In 28580.diff I've greatly improved the performance for loading the preview, including the delay for refreshing the preview, by changing the Ajax request to only include data for settings that have actually been changed (those which are dirty).
(I think the _dirty
property should be changed to perhaps be a dirty
Value
which can be watched itself.)
#6
follow-up:
↓ 7
@
10 years ago
+1 for 28580.diff, although I'm not sure that this is the right ticket for it. I think we'll definitely want to lazy-load controls and settings initially at some point as this ticket proposes (which #29572 starts to build a framework for), but that's very doubtfully 4.1 material, and in the meantime we should only post dirty settings to the preview with this patch.
#7
in reply to:
↑ 6
;
follow-up:
↓ 8
@
10 years ago
Replying to celloexpressions:
+1 for 28580.diff, although I'm not sure that this is the right ticket for it.
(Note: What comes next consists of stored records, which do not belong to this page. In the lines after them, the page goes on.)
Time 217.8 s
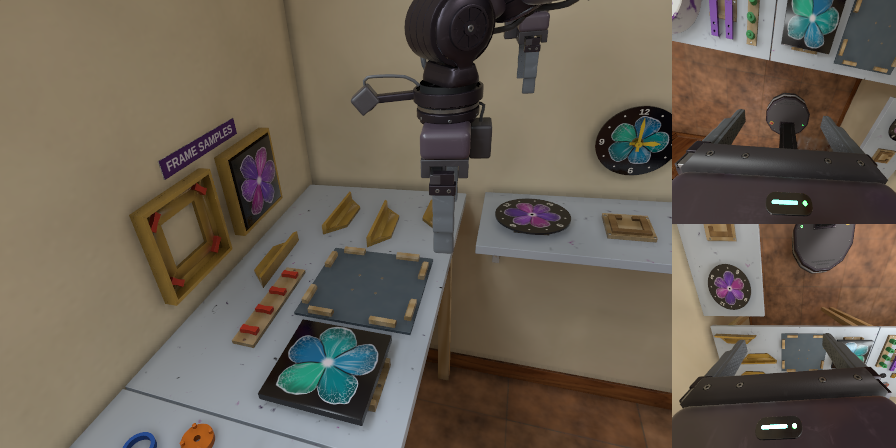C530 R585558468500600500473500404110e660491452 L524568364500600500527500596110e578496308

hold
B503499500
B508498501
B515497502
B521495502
I think we'll definitely want to lazy-load controls and settings initially at some point as this ticket proposes (which #29572 starts to build a framework for), but that's very doubtfully 4.1 material, and in the meantime we should only post dirty settings to the preview with this patch.
I think maybe this ticket should be rewritten to just be about improving performance, because now I'm not sure that lazy-loading is really the core need.
#8
in reply to:
↑ 7
@
10 years ago
Replying to westonruter:
I think maybe this ticket should be rewritten
I prefer a new ticket for 28580.diff so that we can get it in.
#9
@
10 years ago
- Keywords needs-patch added; has-patch removed
- Milestone changed from 4.1 to Future Release
#29983 for now. We can always wontfix this if we decide it's not needed.
#12
@
10 years ago
Hello, I was just wondering if is there still interest in this ticket. I'm definitely interested.
Especially in this idea:
Load sub-section contents only when a panel is entered.
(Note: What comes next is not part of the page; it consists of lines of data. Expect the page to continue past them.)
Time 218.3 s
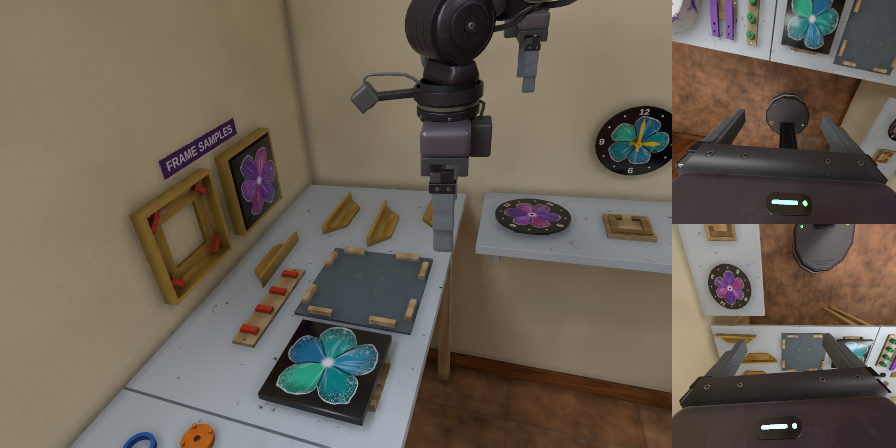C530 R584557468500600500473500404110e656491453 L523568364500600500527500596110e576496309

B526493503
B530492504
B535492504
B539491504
To keep a light DOM tree, would be great to actually attach
and detach
the DOM of a control only when its section is open
/ closed
. You think is possible with the current API (4.1) to get this behavior?
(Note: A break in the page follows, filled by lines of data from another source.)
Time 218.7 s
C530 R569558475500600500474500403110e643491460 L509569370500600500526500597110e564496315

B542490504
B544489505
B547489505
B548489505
This ticket was mentioned in Slack in #core-customize by celloexpressions. View the logs.
10 years ago
@
10 years ago
Don't embed controls until the containing section is expanded for the first time. Works for both traditional and JS-templated controls.
#15
follow-up:
↓ 16
@
10 years ago
- Keywords has-patch added; needs-patch removed
28580.2.diff is a functional proof of concept for waiting to insert controls into the DOM until their containing section is opened for the first time. Needs refinement around edge cases, and fallbacks to ensure that a control is always embedded in the DOM if it's supposed to be visible (need to check what happens with custom sections that override onChangeExpanded
and behavior if an unembedded control is moved to a previously-content-embedded section). But potentially a big performance improvement especially with things like the Customizer Theme Switcher.
#16
in reply to:
↑ 15
@
10 years ago
Replying to celloexpressions:
In this patch, autofocusing on controls is broken, for instance: /wp-admin/customize.php?autofocus[control]=blogname
.
#17
@
10 years ago
@celloexpressions: in 28580.3.diff the ThemeControl
's renderContent
method gets deferred until the containing section is expanded, meaning that the screenshots won't load until the Theme Switcher panel is opened. Given the lateness of the release cycle, I think such a Theme Switcher-specific loading optimization should be what is in scope. /cc @mattwiebe
#18
@
10 years ago
Let's continue the discussion regarding Theme Switcher performance improvements to the ticket specific to it, as it is the key one for 4.2: #31793
#19
follow-up:
↓ 20
@
9 years ago
- Keywords needs-patch added; has-patch removed
- Milestone changed from Future Release to 4.4
- Owner set to westonruter
- Status changed from new to accepted
Customizer performance is going to be a key focus for 4.4
#20
in reply to:
↑ 19
@
9 years ago
Yea! Very excited to work on improving performance in the customizer!
Replying to westonruter:
Customizer performance is going to be a key focus for 4.4
#21
@
9 years ago
For nav menu items and widget instances, it's possible that we could postpone the fetching of the settings data until they are actually used. When a nav menu section or widget area (sidebar) section is expanded into view, this could kick off an Ajax request to load the settings data for the given menu items and widget instances. The request for widgets would also need to fetch the markup for each of the controls, since widgets still rely on PHP for all validation and form generation. (Aside, I'm proposing in #33507 a new implementation of widget controls that rely entirely on JS for form generation and data validation in the UI.)
This ticket was mentioned in Slack in #core by westonruter. View the logs.
9 years ago
#24
@
9 years ago
I consider #32667 to be a dependency for lazy-loading widget settings, since the initial expanding of the widgets panel would be trigger for lazy-loading the settings and controls. We'd also need to lazy-load widgets when the widgets panel, a widget area section, or a widget control is autofocused; likewise, the nav menu items would need to get loaded when expanding the nav menu panel.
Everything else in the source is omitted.